Rosendo Radilla Pacheco: cuando la simulación se disfraza de justicia

blogeditor · 23 de agosto de 2021

El 25 de agosto de 1974, hace 47 años, el señor Rosendo Radilla Pacheco fue detenido ilegalmente y posteriormente desaparecido en Atoyac de Álvarez, Guerrero, en el marco de acciones realizadas por miembros del Ejército Mexicano correspondientes a la Fuerza de Tarea Zorba1 y de la política de contrainsurgencia encabezada por el entonces presidente Luis Echeverría2.

La familia del señor Rosendo no volvió a verle y después de décadas de lucha por obtener justicia no solo se desconoce el paradero del señor Radilla, sino que ningún responsable ha sido investigado debidamente y mucho menos sentenciado por su desaparición forzada, debido a que el Estado Mexicano no ha garantizado una investigación judicial objetiva y garante de la debida diligencia. Ejemplo de ello fue la incapacidad de garantizar el acceso a la justicia por parte  de la Fiscalía Especial para la Atención de Hechos Probablemente Constitutivos de Delitos Federales, Cometidos Directa o Indirectamente por Servidores Públicos en Contra de Personas Vinculadas con Movimientos Sociales y Políticos del Pasado (FEMOSPP), que operó durante el sexenio de Vicente Fox, de 2001 a 20063, dentro de la estructura de la Procuraduría General de la República (PGR), siendo procurador el licenciado y general de brigada Rafael Macedo de la Concha .

La familia Radilla y otros miles de personas han sido víctimas de la simulación montada por las autoridades mexicanas. La desaparición de larga data persiste en gran medida por la impunidad de larga data que protege, hasta de la memoria popular, a “los hombres de atrás”.

¿Quiénes detuvieron al señor Radilla? ¿Quiénes fueron los ejecutores de su desaparición forzada?  Existe evidencia de que fueron integrantes de la 27 Zona Militar con base en Acapulco, Guerrero4 quienes cometieron los delitos; además de detenerlo de forma ilegal lo trasladaron a instalaciones militares, donde fue torturado para posteriormente desaparecerle.
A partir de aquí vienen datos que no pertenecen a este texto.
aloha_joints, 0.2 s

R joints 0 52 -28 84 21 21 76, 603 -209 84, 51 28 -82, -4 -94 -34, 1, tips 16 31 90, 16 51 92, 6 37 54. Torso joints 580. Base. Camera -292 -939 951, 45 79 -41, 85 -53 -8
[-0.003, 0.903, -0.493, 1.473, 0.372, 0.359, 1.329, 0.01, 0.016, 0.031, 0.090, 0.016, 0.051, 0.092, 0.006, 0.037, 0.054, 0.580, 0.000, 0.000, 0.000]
Los nombres de los integrantes de la tropa o incluso de quienes comandaban las patrullas han llegado a hacerse del conocimiento de las víctimas y también han contribuido a la memoria histórica5. Sin embargo, esa información ha buscado que las investigaciones no comprometan a quienes daban las órdenes, diseñaban las estrategias y tenían el mando de las instituciones castrenses y civiles encargadas de las acciones de contrainsurgencia, que tenían como protocolo de acción las violaciones sistemáticas a derechos humanos.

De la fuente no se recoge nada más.